10 Financial Milestones To Hit By Your 30th Birthday
Being under 30 is great!
You’re full of energy and potential to create a bright future for yourself. One way to harness that energy is by focusing on your own financial security.
Below, we’ve marked out the 10 milestones you should achieve before you turn 30. But if you’re way off track on some of these, don’t worry; let the list serve as a guide to get you back on the road to a financially secure future.
Have a budget
We’re putting this at number one because it’s the simplest milestone to hit. It will also help you achieve the rest of this list so much easier. A budget will give you a better picture of your financial health. From there you can figure out how much you can save towards your goals. If you don’t know how to make a budget, we’ve rounded up some apps to get you started.

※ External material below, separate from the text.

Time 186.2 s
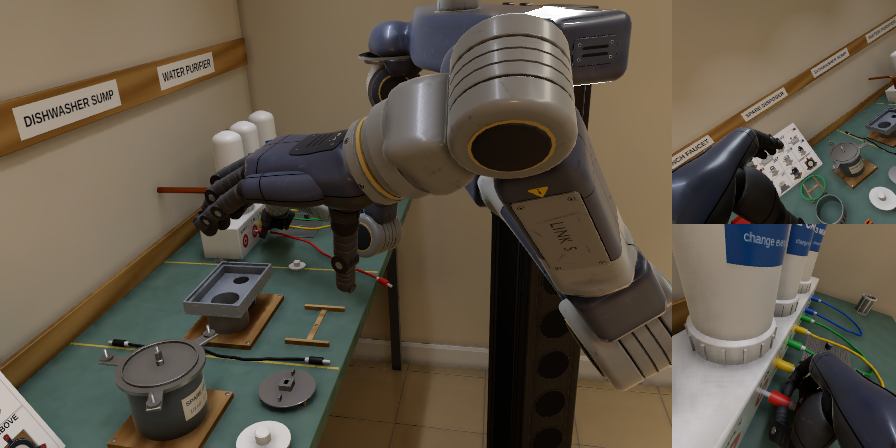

Be financially independent
Here in the Philippines, twenty-somethings tend to live with their parents, even as they have their own jobs. This is completely normal. But if your parents are capable of living without your assistance (e.g. they don’t have debilitating health problems, or they don’t need your help to care for younger siblings), you should aim to be financially independent of them.
This means supporting yourself financially, not relying on your parents to pay the bills. Establishing yourself in a career is a strong step towards financial independence.
Free yourself from debt
Some debts twenty-somethings have include credit card debts and auto loans. Many students also graduate college with loans to pay back. Aim to have paid off all your non-mortgage debts by the time you’re 30.

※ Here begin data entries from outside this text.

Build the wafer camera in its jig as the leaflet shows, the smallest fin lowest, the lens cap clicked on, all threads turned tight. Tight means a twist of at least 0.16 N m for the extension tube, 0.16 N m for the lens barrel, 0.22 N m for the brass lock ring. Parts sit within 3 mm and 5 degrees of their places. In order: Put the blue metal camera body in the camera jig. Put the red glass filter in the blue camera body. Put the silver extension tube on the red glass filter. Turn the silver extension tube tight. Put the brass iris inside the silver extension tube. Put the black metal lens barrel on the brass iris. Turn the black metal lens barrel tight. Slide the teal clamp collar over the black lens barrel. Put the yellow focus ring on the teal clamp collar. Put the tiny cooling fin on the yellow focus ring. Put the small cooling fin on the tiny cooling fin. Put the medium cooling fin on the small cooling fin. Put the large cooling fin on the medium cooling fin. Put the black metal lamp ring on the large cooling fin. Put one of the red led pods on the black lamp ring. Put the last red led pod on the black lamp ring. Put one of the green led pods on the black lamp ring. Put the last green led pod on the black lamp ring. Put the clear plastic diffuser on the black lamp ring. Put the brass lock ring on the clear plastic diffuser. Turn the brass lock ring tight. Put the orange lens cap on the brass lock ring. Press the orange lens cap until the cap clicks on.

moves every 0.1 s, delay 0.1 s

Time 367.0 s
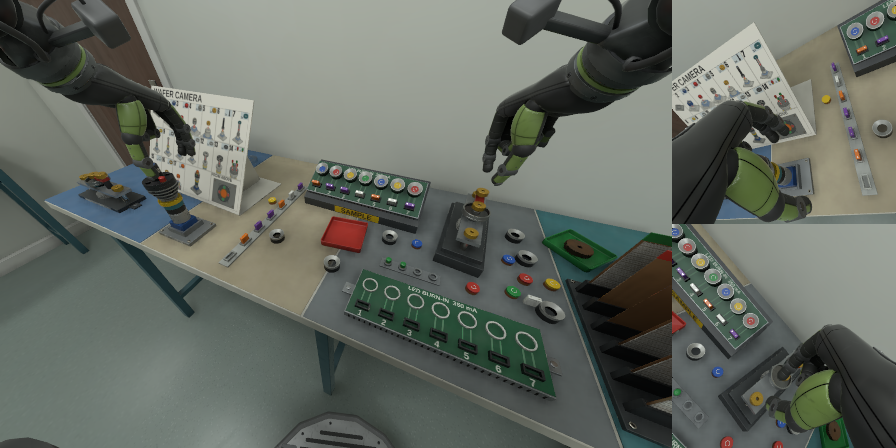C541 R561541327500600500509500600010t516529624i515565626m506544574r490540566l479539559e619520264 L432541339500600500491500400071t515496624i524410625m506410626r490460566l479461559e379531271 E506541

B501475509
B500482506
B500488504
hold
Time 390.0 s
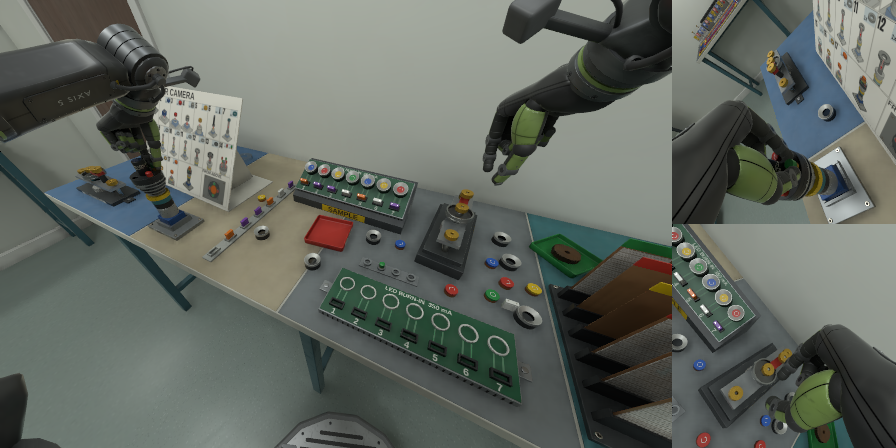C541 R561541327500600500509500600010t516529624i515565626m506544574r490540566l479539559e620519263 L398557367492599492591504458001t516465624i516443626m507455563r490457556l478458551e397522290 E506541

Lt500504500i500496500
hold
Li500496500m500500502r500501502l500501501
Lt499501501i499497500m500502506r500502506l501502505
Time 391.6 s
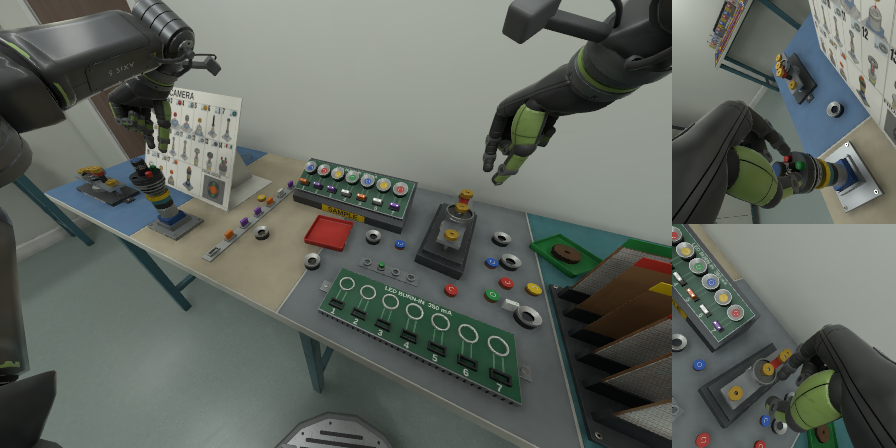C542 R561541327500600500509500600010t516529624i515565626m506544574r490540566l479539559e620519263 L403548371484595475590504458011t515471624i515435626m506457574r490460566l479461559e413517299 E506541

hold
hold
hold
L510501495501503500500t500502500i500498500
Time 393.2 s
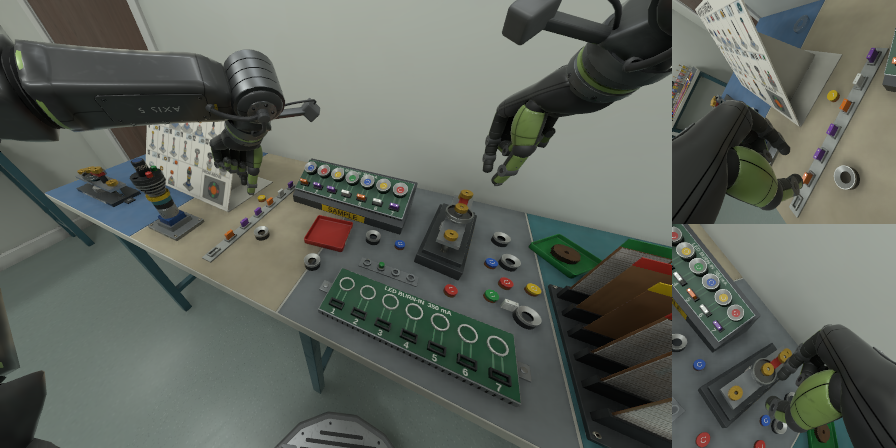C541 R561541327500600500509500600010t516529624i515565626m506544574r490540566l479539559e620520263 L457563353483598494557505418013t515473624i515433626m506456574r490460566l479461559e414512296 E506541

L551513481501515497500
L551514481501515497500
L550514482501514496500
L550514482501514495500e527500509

Quick examples of how you can achieve this: come up with a method for paying off your debts, avoid taking on new debt, and save, save, save.
Have healthy emergency funds
If you don’t already have one, start one right now. If you have a small one, grow it to three months’ worth of living expenses. Have enough emergency funds stashed away in a savings account so you’re prepared for whatever financial issues come your way.
It doesn’t take a lot to quickly start an emergency fund. All you need is consistency to build up that financial buffer.
By the time you’re 30, you should have looked beyond savings accounts and diversified your funds. It could be something as simple as unit investment trust funds, or as complicated as playing the stock market.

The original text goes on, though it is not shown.